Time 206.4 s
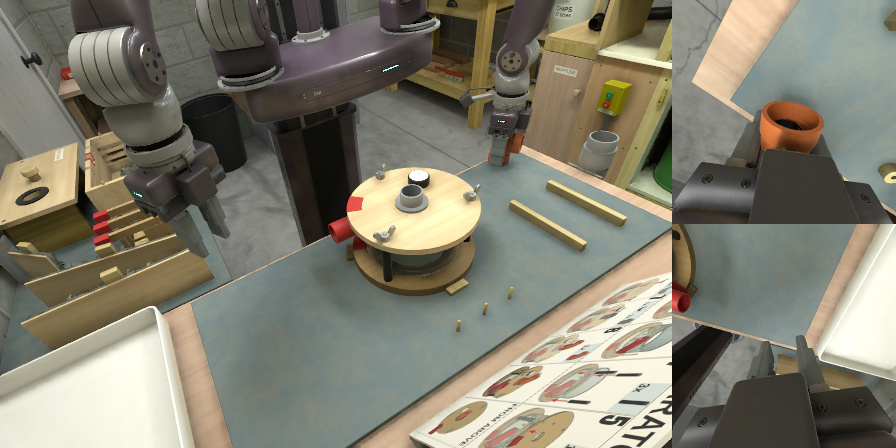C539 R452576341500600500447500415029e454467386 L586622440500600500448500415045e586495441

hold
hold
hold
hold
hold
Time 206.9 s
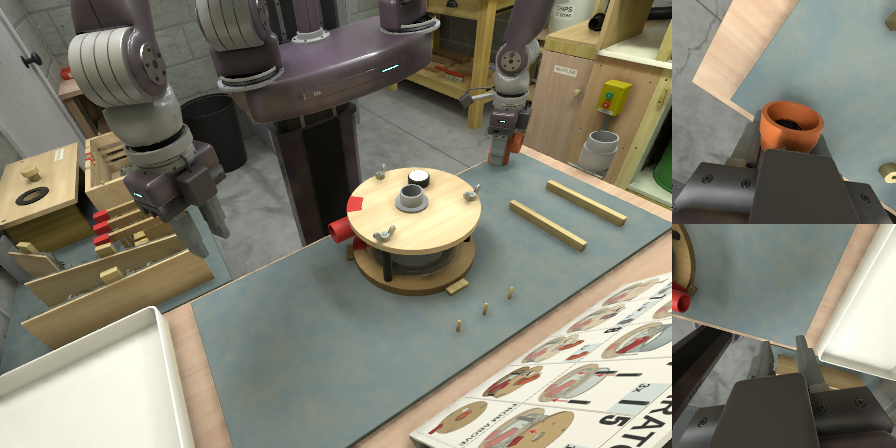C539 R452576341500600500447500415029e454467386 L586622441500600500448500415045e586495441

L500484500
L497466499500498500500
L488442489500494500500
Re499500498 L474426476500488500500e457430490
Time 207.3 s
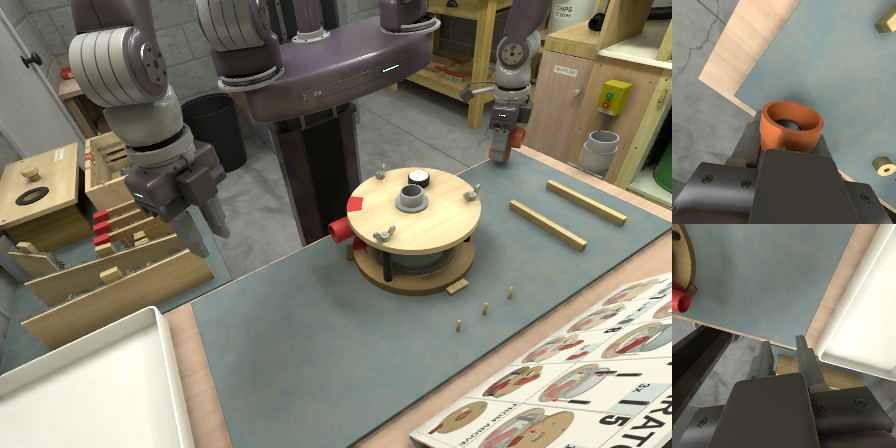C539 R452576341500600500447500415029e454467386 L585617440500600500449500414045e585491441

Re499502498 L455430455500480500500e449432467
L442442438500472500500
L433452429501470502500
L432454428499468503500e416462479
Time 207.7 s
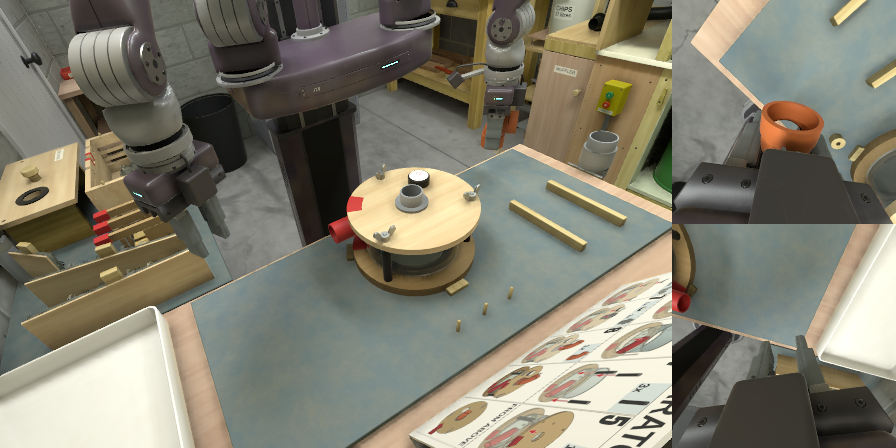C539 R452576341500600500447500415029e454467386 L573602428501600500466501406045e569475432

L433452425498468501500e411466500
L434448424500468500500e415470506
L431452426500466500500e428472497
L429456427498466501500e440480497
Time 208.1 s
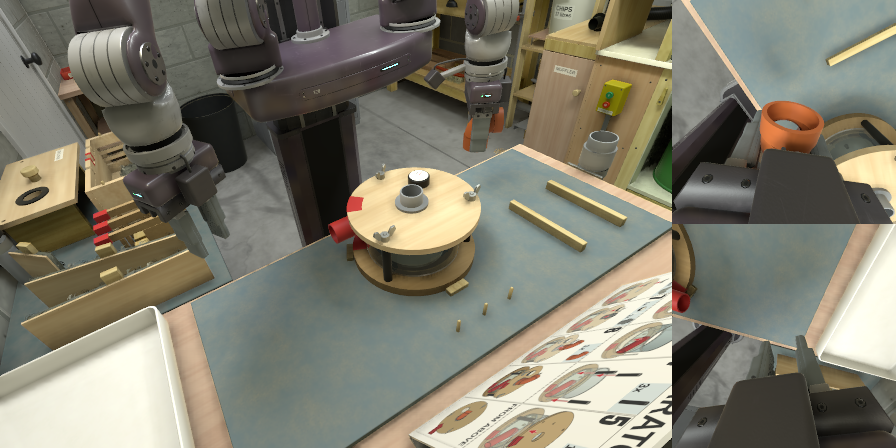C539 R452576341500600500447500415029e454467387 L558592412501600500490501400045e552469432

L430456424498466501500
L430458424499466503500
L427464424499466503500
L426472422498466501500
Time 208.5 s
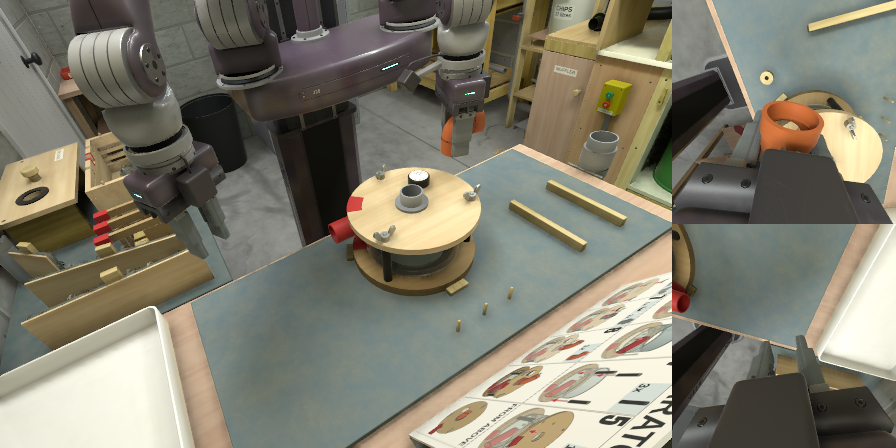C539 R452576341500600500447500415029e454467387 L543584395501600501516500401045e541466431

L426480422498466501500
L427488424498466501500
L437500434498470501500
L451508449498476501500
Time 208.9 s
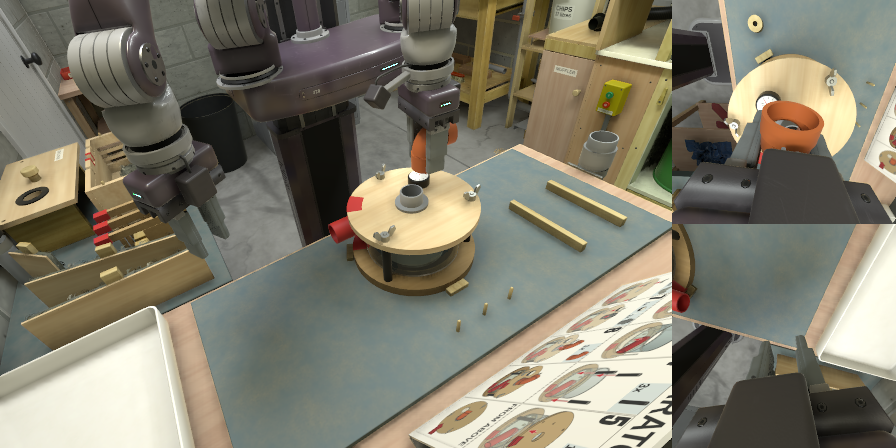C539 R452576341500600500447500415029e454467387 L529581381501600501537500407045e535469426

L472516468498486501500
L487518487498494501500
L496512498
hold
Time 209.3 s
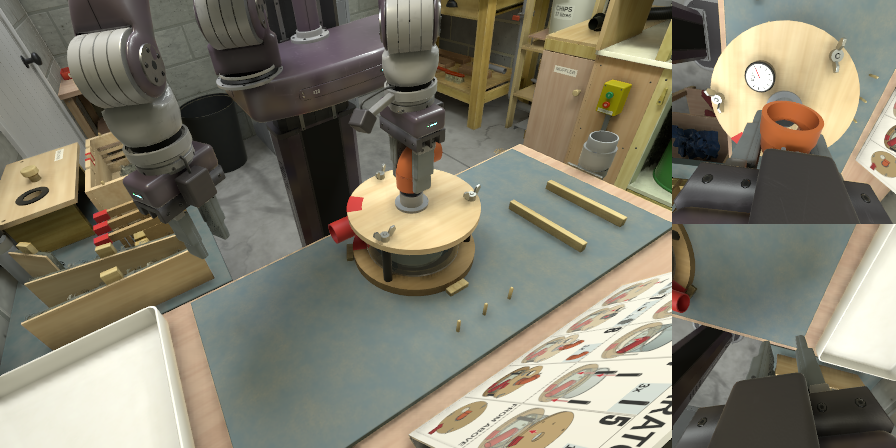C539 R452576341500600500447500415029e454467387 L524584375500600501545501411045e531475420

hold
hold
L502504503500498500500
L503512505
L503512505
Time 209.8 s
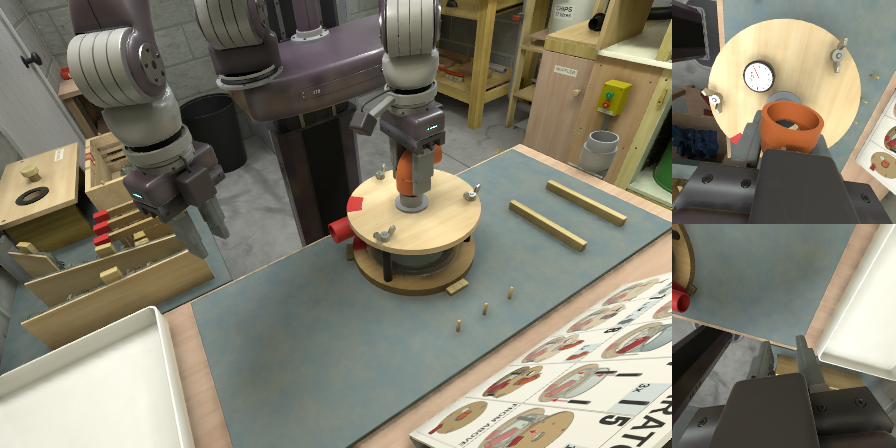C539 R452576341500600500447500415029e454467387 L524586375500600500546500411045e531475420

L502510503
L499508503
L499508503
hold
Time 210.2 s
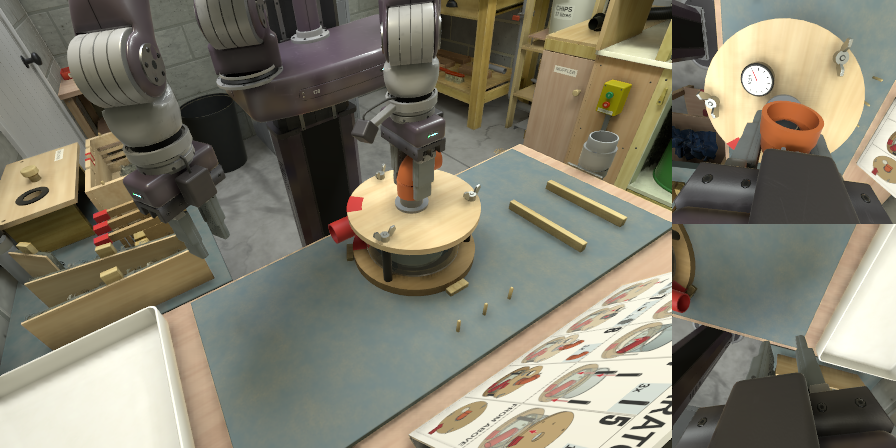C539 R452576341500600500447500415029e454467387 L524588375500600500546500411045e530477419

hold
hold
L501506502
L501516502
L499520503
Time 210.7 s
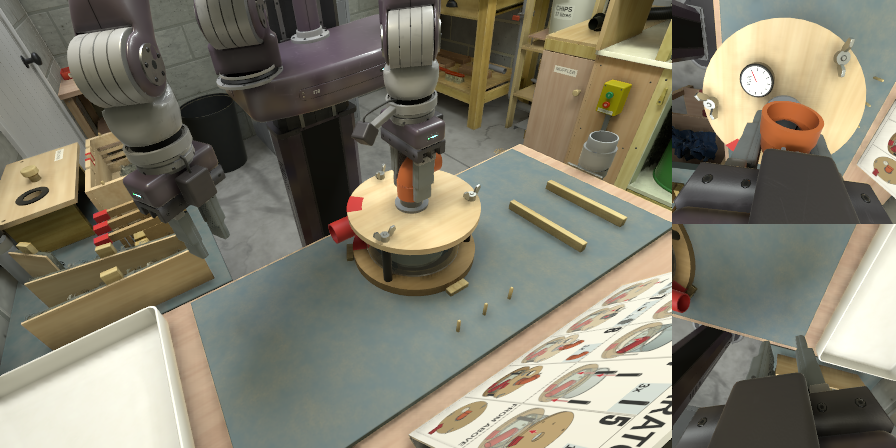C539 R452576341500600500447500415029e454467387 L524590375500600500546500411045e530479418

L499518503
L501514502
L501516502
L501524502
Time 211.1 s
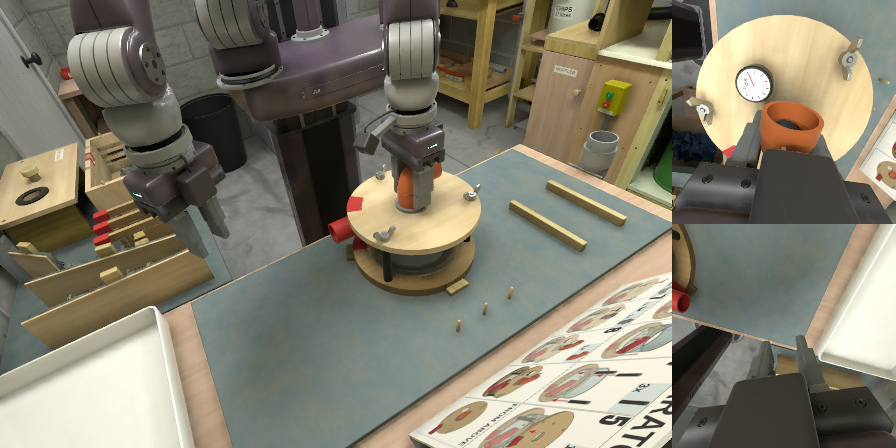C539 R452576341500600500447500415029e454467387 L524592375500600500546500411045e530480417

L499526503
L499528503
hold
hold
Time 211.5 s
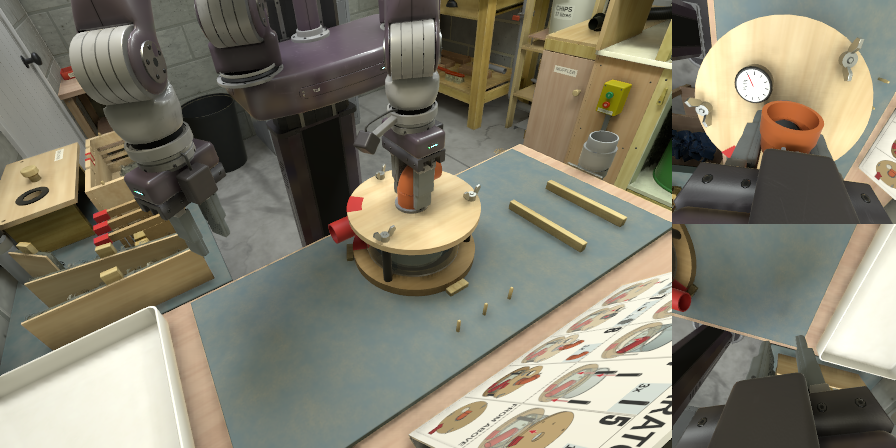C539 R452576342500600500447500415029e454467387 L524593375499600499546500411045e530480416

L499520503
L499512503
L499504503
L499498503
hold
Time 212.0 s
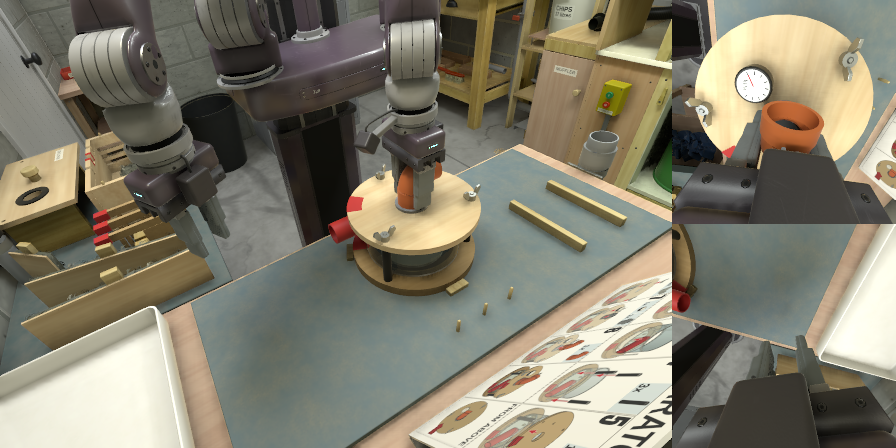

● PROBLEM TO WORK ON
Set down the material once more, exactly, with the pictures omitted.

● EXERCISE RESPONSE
Time 206.4 s
C539 R452576341500600500447500415029e454467386 L586622440500600500448500415045e586495441

hold
hold
hold
hold
hold
Time 206.9 s
C539 R452576341500600500447500415029e454467386 L586622441500600500448500415045e586495441

L500484500
L497466499500498500500
L488442489500494500500
Re499500498 L474426476500488500500e457430490
Time 207.3 s
C539 R452576341500600500447500415029e454467386 L585617440500600500449500414045e585491441

Re499502498 L455430455500480500500e449432467
L442442438500472500500
L433452429501470502500
L432454428499468503500e416462479
Time 207.7 s
C539 R452576341500600500447500415029e454467386 L573602428501600500466501406045e569475432

L433452425498468501500e411466500
L434448424500468500500e415470506
L431452426500466500500e428472497
L429456427498466501500e440480497
Time 208.1 s
C539 R452576341500600500447500415029e454467387 L558592412501600500490501400045e552469432

L430456424498466501500
L430458424499466503500
L427464424499466503500
L426472422498466501500
Time 208.5 s
C539 R452576341500600500447500415029e454467387 L543584395501600501516500401045e541466431

L426480422498466501500
L427488424498466501500
L437500434498470501500
L451508449498476501500
Time 208.9 s
C539 R452576341500600500447500415029e454467387 L529581381501600501537500407045e535469426

L472516468498486501500
L487518487498494501500
L496512498
hold
Time 209.3 s
C539 R452576341500600500447500415029e454467387 L524584375500600501545501411045e531475420

hold
hold
L502504503500498500500
L503512505
L503512505
Time 209.8 s
C539 R452576341500600500447500415029e454467387 L524586375500600500546500411045e531475420

L502510503
L499508503
L499508503
hold
Time 210.2 s
C539 R452576341500600500447500415029e454467387 L524588375500600500546500411045e530477419

hold
hold
L501506502
L501516502
L499520503
Time 210.7 s
C539 R452576341500600500447500415029e454467387 L524590375500600500546500411045e530479418

L499518503
L501514502
L501516502
L501524502
Time 211.1 s
C539 R452576341500600500447500415029e454467387 L524592375500600500546500411045e530480417

L499526503
L499528503
hold
hold
Time 211.5 s
C539 R452576342500600500447500415029e454467387 L524593375499600499546500411045e530480416

L499520503
L499512503
L499504503
L499498503
hold
Time 212.0 s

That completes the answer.